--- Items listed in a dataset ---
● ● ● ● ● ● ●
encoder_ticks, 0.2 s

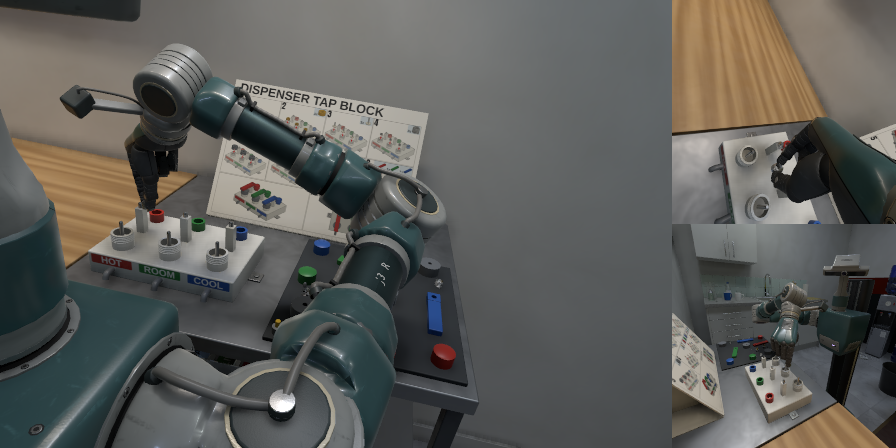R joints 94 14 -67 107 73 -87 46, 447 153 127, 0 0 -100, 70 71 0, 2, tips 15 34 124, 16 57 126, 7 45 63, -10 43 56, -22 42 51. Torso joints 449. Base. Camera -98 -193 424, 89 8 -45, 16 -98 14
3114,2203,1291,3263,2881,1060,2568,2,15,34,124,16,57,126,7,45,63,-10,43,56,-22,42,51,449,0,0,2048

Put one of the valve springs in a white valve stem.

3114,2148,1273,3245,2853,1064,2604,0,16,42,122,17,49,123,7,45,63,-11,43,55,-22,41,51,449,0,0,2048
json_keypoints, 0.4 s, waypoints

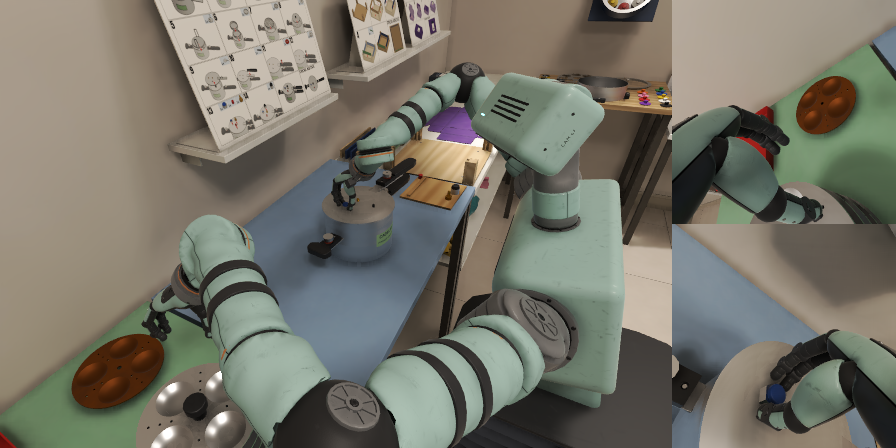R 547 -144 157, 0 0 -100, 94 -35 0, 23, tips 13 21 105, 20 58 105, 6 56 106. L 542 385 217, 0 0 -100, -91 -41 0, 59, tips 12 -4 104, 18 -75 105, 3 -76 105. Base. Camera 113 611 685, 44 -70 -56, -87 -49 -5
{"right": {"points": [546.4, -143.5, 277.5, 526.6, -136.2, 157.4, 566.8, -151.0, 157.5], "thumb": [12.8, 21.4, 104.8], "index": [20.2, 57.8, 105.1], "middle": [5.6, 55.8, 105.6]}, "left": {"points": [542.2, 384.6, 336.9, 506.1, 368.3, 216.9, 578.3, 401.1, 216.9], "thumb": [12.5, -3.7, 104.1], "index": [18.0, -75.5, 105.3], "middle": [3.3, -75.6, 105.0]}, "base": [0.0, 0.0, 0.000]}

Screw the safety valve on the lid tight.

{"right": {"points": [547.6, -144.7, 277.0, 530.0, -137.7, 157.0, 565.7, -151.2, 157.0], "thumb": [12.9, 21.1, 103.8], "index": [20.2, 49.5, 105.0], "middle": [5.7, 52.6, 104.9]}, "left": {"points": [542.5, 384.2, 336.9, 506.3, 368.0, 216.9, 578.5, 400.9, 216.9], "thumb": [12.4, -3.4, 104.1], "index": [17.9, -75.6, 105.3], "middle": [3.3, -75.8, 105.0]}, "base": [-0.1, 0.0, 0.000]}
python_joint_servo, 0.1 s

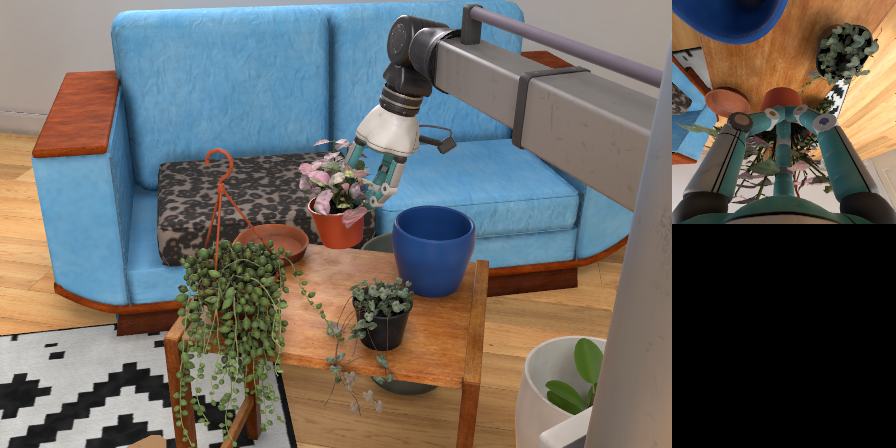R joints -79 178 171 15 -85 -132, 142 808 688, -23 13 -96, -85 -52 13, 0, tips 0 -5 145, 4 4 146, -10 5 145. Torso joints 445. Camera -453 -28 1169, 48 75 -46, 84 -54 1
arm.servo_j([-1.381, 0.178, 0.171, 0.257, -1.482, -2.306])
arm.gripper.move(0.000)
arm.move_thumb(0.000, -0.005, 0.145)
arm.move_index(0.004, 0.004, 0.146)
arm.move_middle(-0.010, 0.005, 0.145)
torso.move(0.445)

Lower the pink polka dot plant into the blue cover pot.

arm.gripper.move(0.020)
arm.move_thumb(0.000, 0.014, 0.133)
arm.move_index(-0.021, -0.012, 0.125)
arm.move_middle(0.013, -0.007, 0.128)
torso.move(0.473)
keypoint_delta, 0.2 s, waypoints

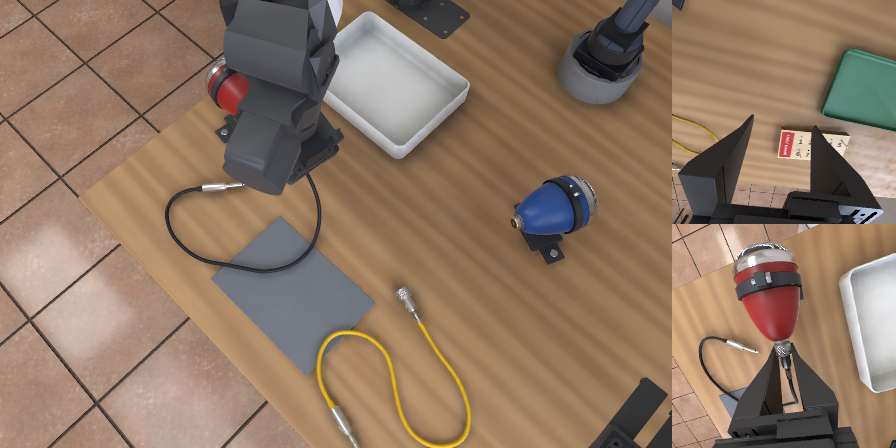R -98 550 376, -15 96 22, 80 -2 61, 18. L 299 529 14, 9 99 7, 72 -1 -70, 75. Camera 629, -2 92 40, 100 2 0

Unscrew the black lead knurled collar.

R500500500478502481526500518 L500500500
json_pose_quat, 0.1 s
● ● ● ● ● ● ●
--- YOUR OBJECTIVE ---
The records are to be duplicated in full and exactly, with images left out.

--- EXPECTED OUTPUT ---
encoder_ticks, 0.2 s

R joints 94 14 -67 107 73 -87 46, 447 153 127, 0 0 -100, 70 71 0, 2, tips 15 34 124, 16 57 126, 7 45 63, -10 43 56, -22 42 51. Torso joints 449. Base. Camera -98 -193 424, 89 8 -45, 16 -98 14
3114,2203,1291,3263,2881,1060,2568,2,15,34,124,16,57,126,7,45,63,-10,43,56,-22,42,51,449,0,0,2048

Put one of the valve springs in a white valve stem.

3114,2148,1273,3245,2853,1064,2604,0,16,42,122,17,49,123,7,45,63,-11,43,55,-22,41,51,449,0,0,2048
json_keypoints, 0.4 s, waypoints

R 547 -144 157, 0 0 -100, 94 -35 0, 23, tips 13 21 105, 20 58 105, 6 56 106. L 542 385 217, 0 0 -100, -91 -41 0, 59, tips 12 -4 104, 18 -75 105, 3 -76 105. Base. Camera 113 611 685, 44 -70 -56, -87 -49 -5
{"right": {"points": [546.4, -143.5, 277.5, 526.6, -136.2, 157.4, 566.8, -151.0, 157.5], "thumb": [12.8, 21.4, 104.8], "index": [20.2, 57.8, 105.1], "middle": [5.6, 55.8, 105.6]}, "left": {"points": [542.2, 384.6, 336.9, 506.1, 368.3, 216.9, 578.3, 401.1, 216.9], "thumb": [12.5, -3.7, 104.1], "index": [18.0, -75.5, 105.3], "middle": [3.3, -75.6, 105.0]}, "base": [0.0, 0.0, 0.000]}

Screw the safety valve on the lid tight.

{"right": {"points": [547.6, -144.7, 277.0, 530.0, -137.7, 157.0, 565.7, -151.2, 157.0], "thumb": [12.9, 21.1, 103.8], "index": [20.2, 49.5, 105.0], "middle": [5.7, 52.6, 104.9]}, "left": {"points": [542.5, 384.2, 336.9, 506.3, 368.0, 216.9, 578.5, 400.9, 216.9], "thumb": [12.4, -3.4, 104.1], "index": [17.9, -75.6, 105.3], "middle": [3.3, -75.8, 105.0]}, "base": [-0.1, 0.0, 0.000]}
python_joint_servo, 0.1 s

R joints -79 178 171 15 -85 -132, 142 808 688, -23 13 -96, -85 -52 13, 0, tips 0 -5 145, 4 4 146, -10 5 145. Torso joints 445. Camera -453 -28 1169, 48 75 -46, 84 -54 1
arm.servo_j([-1.381, 0.178, 0.171, 0.257, -1.482, -2.306])
arm.gripper.move(0.000)
arm.move_thumb(0.000, -0.005, 0.145)
arm.move_index(0.004, 0.004, 0.146)
arm.move_middle(-0.010, 0.005, 0.145)
torso.move(0.445)

Lower the pink polka dot plant into the blue cover pot.

arm.gripper.move(0.020)
arm.move_thumb(0.000, 0.014, 0.133)
arm.move_index(-0.021, -0.012, 0.125)
arm.move_middle(0.013, -0.007, 0.128)
torso.move(0.473)
keypoint_delta, 0.2 s, waypoints

R -98 550 376, -15 96 22, 80 -2 61, 18. L 299 529 14, 9 99 7, 72 -1 -70, 75. Camera 629, -2 92 40, 100 2 0

Unscrew the black lead knurled collar.

R500500500478502481526500518 L500500500
json_pose_quat, 0.1 s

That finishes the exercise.